MySQL Bugs: #87700: Strict comparisons of UTF8MB4 Values Fail and resolve to the same 'placeholder'

Bug #87700	Strict comparisons of UTF8MB4 Values Fail and resolve to the same 'placeholder'
Submitted:	8 Sep 2017 5:17	Modified:	9 Sep 2017 20:47
Reporter:	Shawn Grigson	Email Updates:
Status:	Duplicate	Impact on me:	None
Category:	MySQL Server: Charsets	Severity:	S3 (Non-critical)
Version:	5.6.37	OS:	MacOS ((Running off of Docker, latest 5.6 jessie build))
Assigned to:		CPU Architecture:	Any

Description:
Attempting to do a match between two strings with emojis using the equality operator (or even a strictly equal LIKE statement without wildcards) will fail.
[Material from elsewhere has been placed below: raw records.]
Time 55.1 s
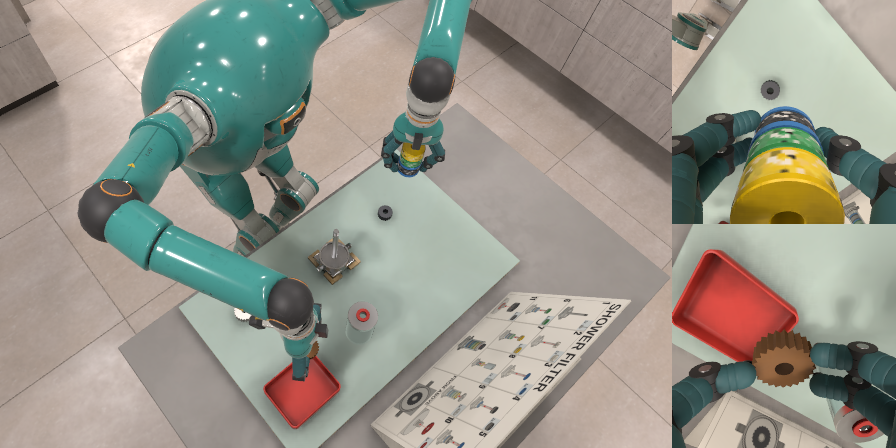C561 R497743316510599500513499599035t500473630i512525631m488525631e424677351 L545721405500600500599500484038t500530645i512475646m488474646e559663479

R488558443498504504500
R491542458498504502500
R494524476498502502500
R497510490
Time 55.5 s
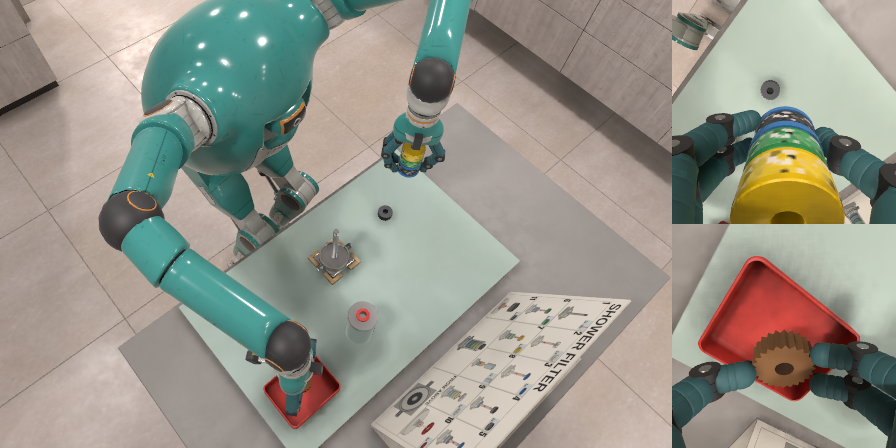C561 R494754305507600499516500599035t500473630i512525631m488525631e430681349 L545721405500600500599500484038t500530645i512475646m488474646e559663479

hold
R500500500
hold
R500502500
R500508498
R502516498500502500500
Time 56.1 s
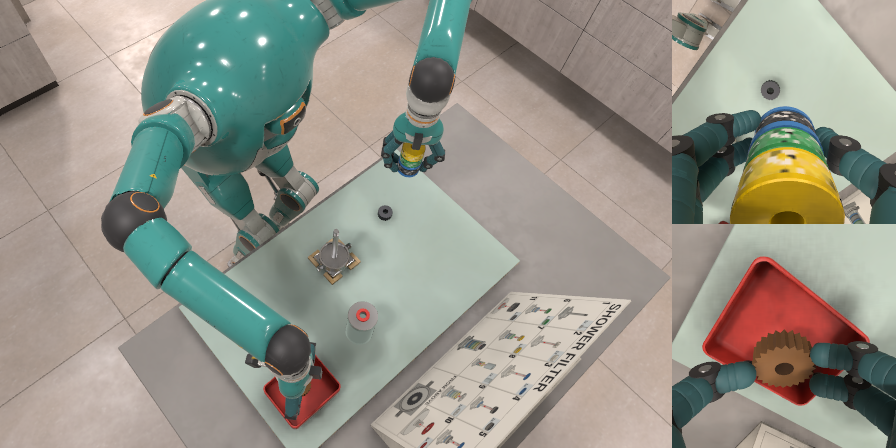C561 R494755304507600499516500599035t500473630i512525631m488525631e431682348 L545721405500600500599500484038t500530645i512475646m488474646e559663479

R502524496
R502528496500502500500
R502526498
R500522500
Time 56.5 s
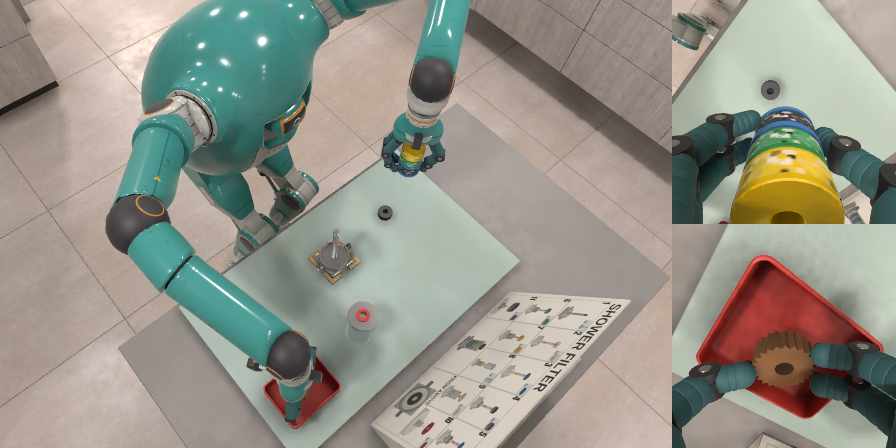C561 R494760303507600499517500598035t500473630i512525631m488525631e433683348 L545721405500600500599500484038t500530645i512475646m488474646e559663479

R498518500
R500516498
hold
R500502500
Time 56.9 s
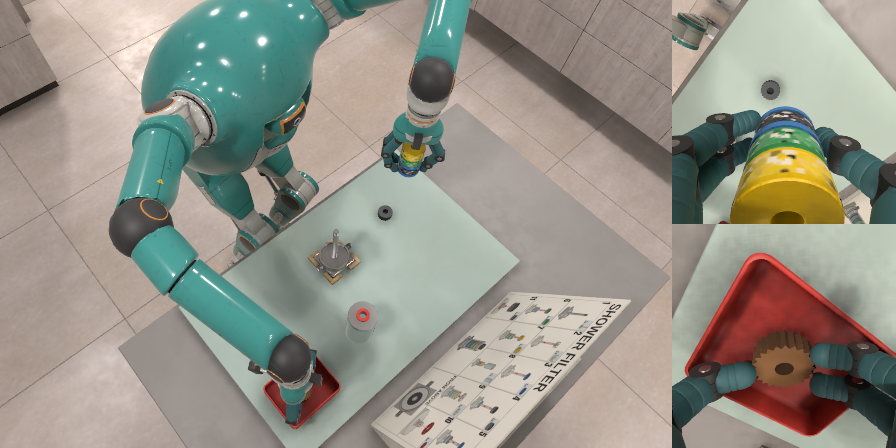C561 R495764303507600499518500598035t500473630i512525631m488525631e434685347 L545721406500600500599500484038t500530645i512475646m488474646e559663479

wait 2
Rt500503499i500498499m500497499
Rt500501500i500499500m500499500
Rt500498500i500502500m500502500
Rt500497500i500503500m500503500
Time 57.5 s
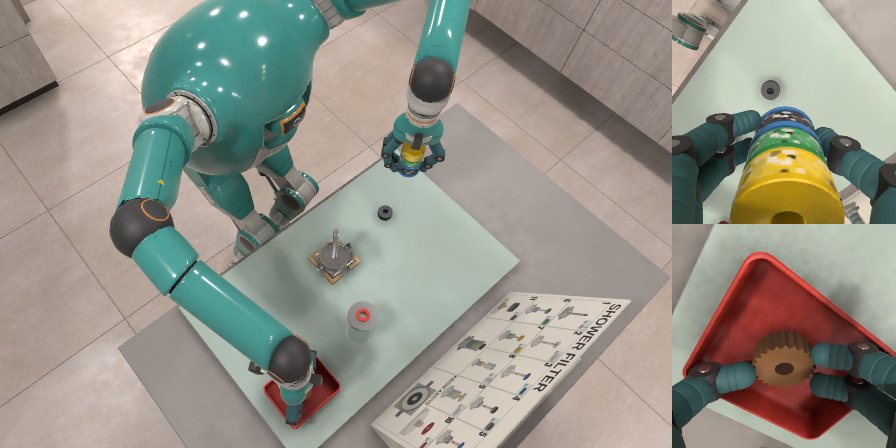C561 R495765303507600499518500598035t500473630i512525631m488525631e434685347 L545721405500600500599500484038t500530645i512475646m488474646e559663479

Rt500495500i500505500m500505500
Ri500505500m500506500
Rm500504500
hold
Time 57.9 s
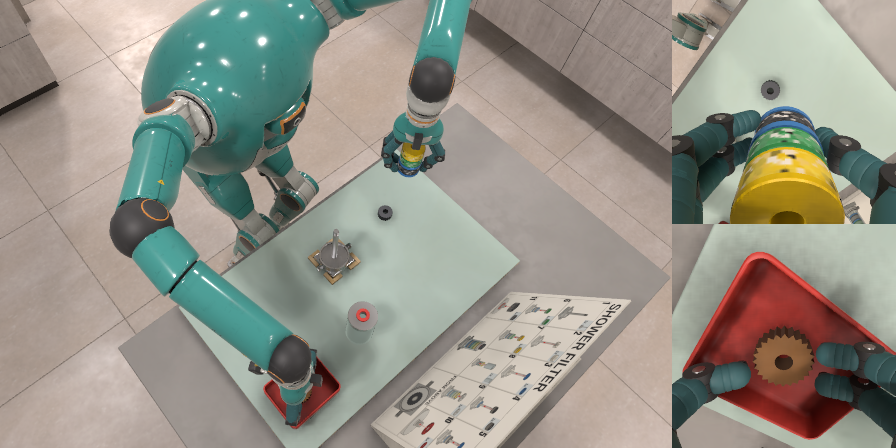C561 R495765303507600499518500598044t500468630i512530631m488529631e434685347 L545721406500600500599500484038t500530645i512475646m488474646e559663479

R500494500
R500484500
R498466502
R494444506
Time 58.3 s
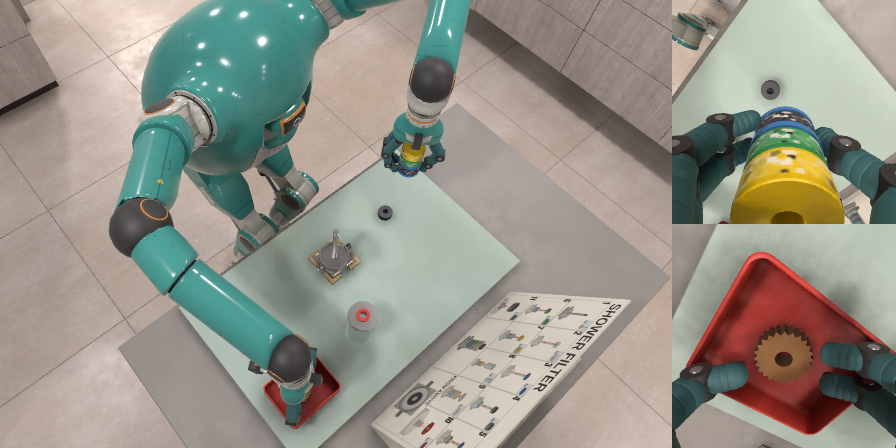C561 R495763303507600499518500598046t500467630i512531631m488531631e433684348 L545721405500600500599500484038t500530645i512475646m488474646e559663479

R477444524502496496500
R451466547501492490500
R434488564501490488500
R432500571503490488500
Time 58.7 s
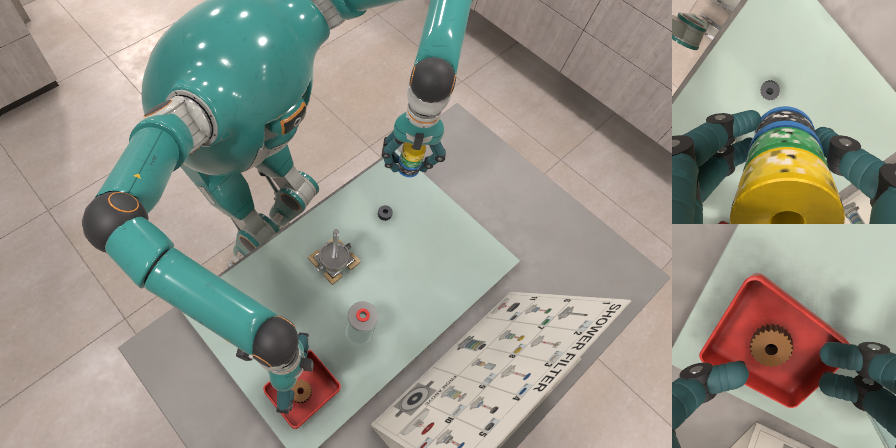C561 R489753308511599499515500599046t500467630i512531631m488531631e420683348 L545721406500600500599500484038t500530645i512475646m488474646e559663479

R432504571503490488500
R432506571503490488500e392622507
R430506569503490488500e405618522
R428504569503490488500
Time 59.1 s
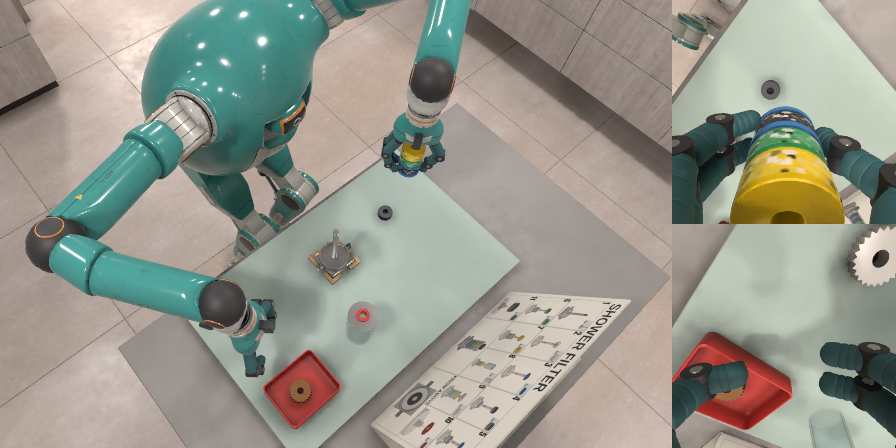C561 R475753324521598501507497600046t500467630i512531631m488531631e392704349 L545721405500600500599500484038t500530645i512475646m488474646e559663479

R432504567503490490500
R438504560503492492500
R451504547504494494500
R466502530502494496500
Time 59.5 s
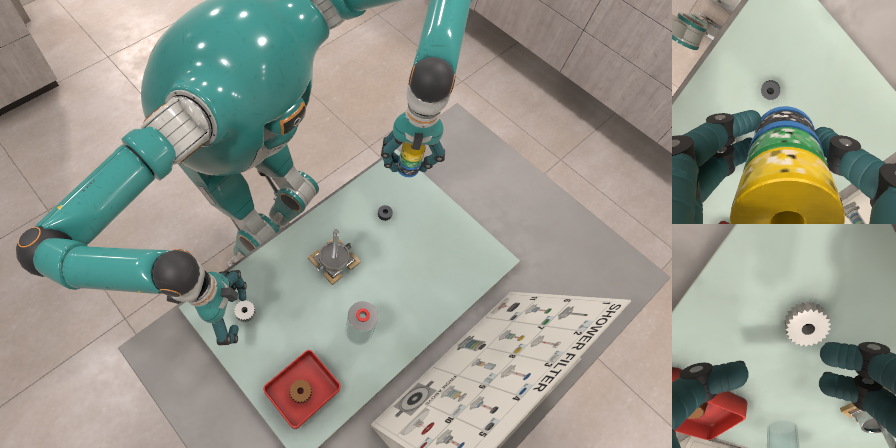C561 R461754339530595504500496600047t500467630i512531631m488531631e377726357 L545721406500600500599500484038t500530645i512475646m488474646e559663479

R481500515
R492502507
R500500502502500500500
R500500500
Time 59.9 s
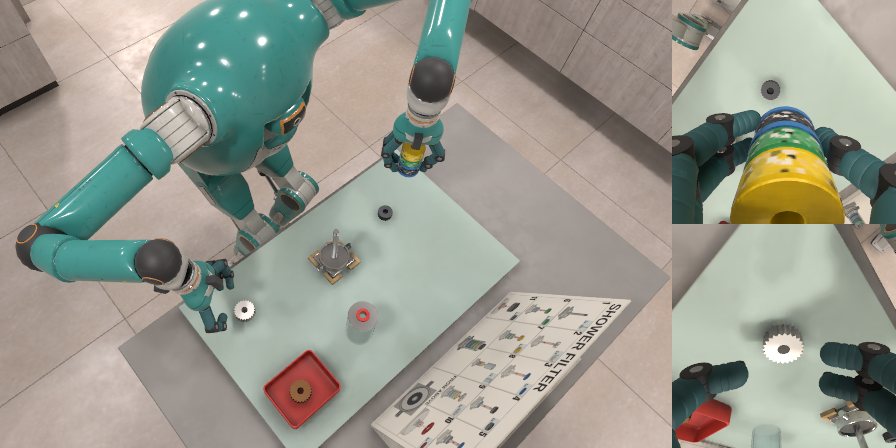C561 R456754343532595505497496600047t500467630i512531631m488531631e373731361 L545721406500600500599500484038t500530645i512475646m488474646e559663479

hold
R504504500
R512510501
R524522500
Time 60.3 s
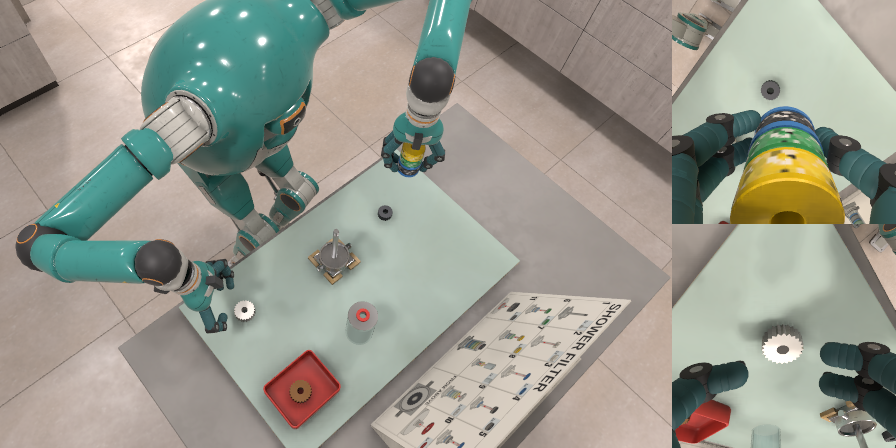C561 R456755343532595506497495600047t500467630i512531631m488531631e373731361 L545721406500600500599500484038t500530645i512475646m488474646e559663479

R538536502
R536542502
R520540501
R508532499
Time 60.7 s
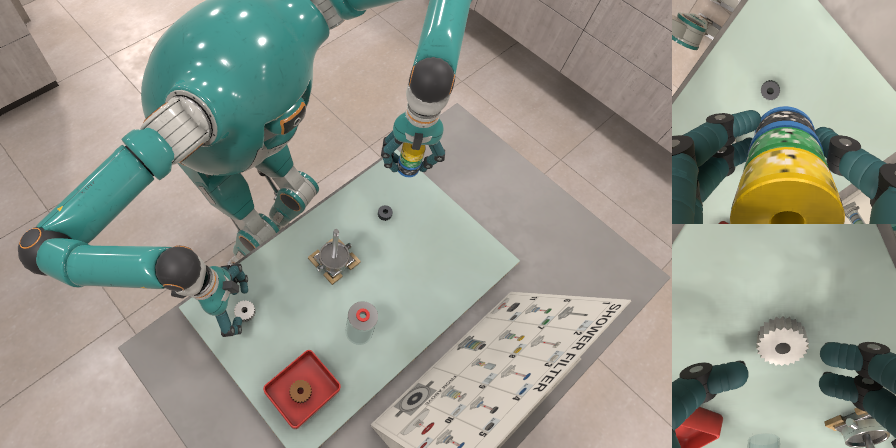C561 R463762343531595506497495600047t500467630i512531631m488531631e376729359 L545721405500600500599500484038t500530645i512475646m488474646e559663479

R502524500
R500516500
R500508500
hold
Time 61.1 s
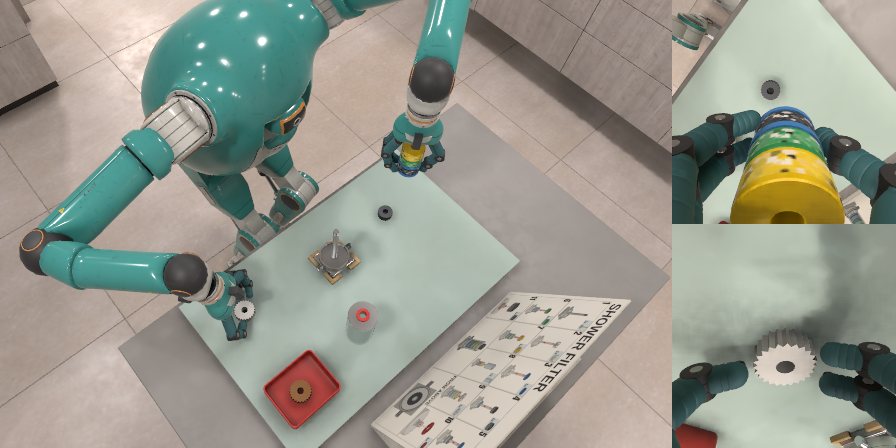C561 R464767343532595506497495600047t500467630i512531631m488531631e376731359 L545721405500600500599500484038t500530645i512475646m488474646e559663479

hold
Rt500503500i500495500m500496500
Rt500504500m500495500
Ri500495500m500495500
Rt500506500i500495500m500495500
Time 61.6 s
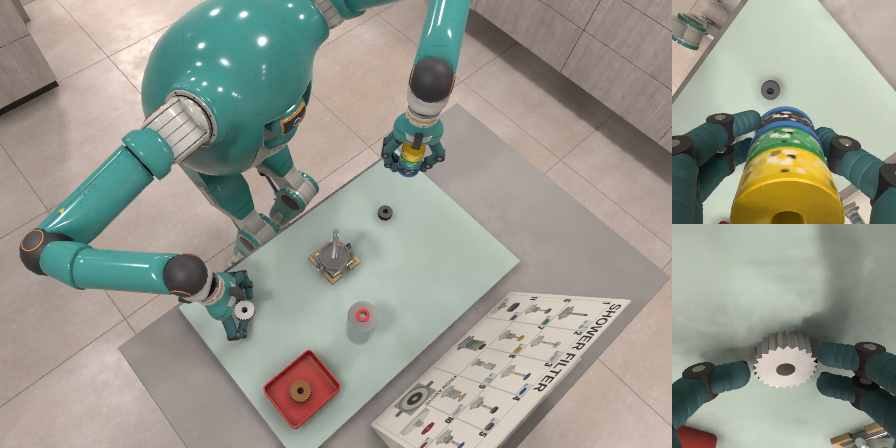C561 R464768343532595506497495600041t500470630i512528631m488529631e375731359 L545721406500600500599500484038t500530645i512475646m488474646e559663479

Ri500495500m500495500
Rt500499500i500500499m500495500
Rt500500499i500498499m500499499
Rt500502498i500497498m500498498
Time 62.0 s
What seems to be happening is that all of the 4th-byte UTF8MB4 characters are resolving to some sort of 'placeholder' behind the scenes. So every emoji essentially is being matched against as the same character.

But the rest of us know that 🍕 != 🍔.

Interestingly, doing a LIKE comparison (involving wildcards) and a REGEXP works properly. There's something afoot with the strict equality comparison logic.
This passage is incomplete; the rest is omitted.